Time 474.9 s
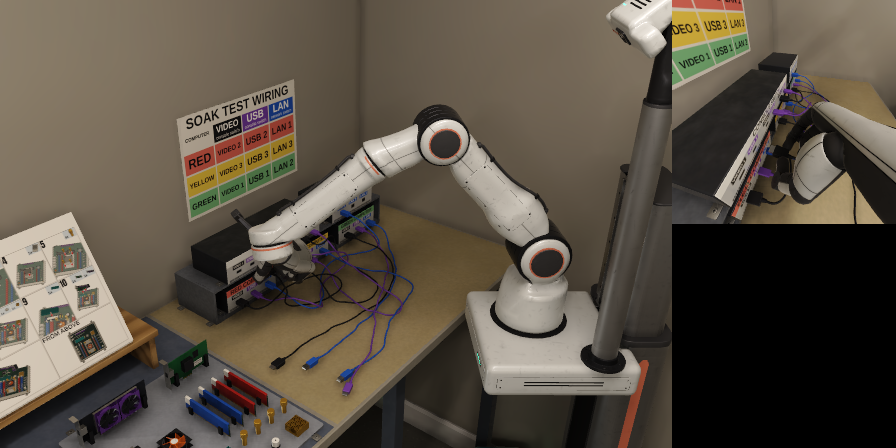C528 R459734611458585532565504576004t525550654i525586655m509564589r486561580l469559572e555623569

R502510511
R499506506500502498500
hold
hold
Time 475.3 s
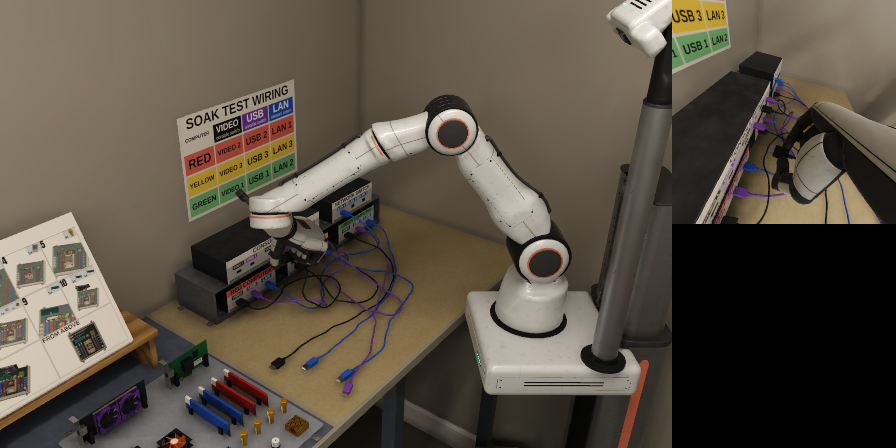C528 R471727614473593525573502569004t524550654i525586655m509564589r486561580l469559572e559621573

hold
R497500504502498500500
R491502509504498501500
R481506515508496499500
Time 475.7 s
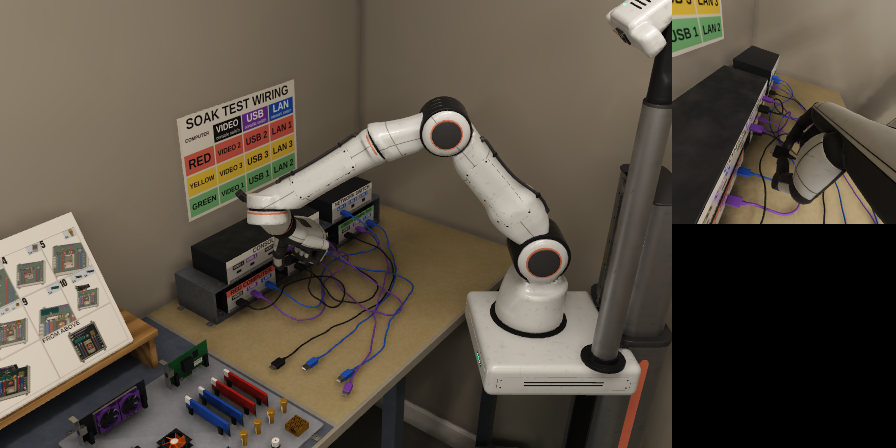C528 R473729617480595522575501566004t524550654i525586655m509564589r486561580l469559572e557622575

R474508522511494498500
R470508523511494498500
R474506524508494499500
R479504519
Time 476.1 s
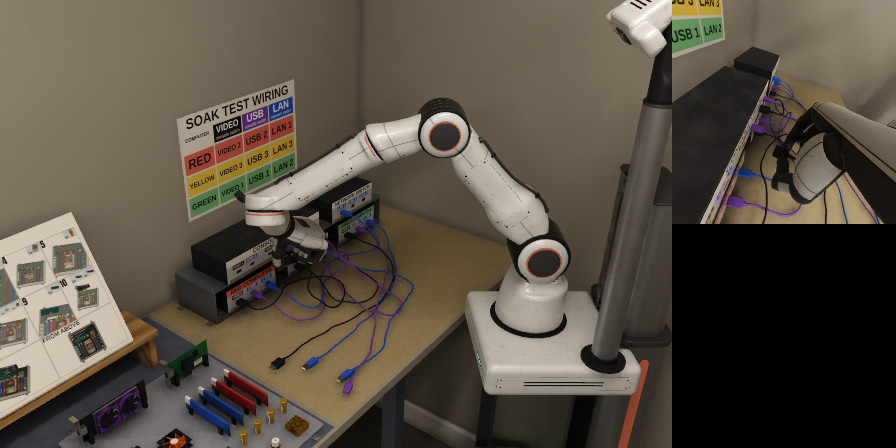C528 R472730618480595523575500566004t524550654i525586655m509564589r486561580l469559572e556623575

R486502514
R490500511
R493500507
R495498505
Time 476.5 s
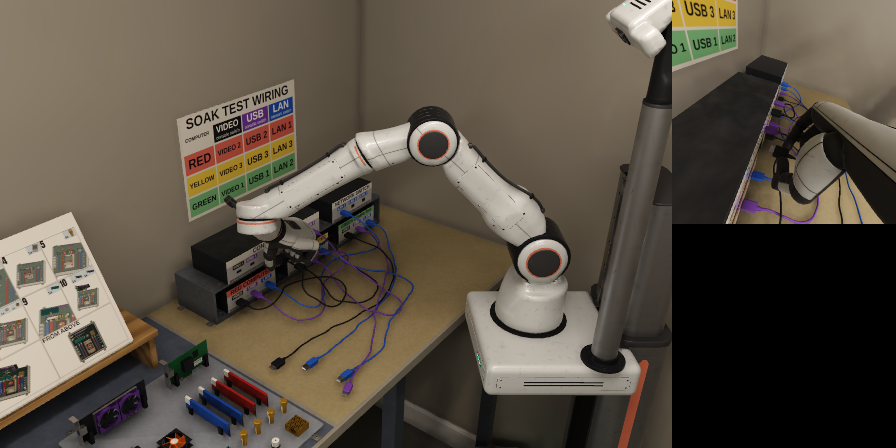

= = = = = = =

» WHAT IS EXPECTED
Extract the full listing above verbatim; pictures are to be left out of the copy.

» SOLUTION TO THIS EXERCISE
Time 474.9 s
C528 R459734611458585532565504576004t525550654i525586655m509564589r486561580l469559572e555623569

R502510511
R499506506500502498500
hold
hold
Time 475.3 s
C528 R471727614473593525573502569004t524550654i525586655m509564589r486561580l469559572e559621573

hold
R497500504502498500500
R491502509504498501500
R481506515508496499500
Time 475.7 s
C528 R473729617480595522575501566004t524550654i525586655m509564589r486561580l469559572e557622575

R474508522511494498500
R470508523511494498500
R474506524508494499500
R479504519
Time 476.1 s
C528 R472730618480595523575500566004t524550654i525586655m509564589r486561580l469559572e556623575

R486502514
R490500511
R493500507
R495498505
Time 476.5 s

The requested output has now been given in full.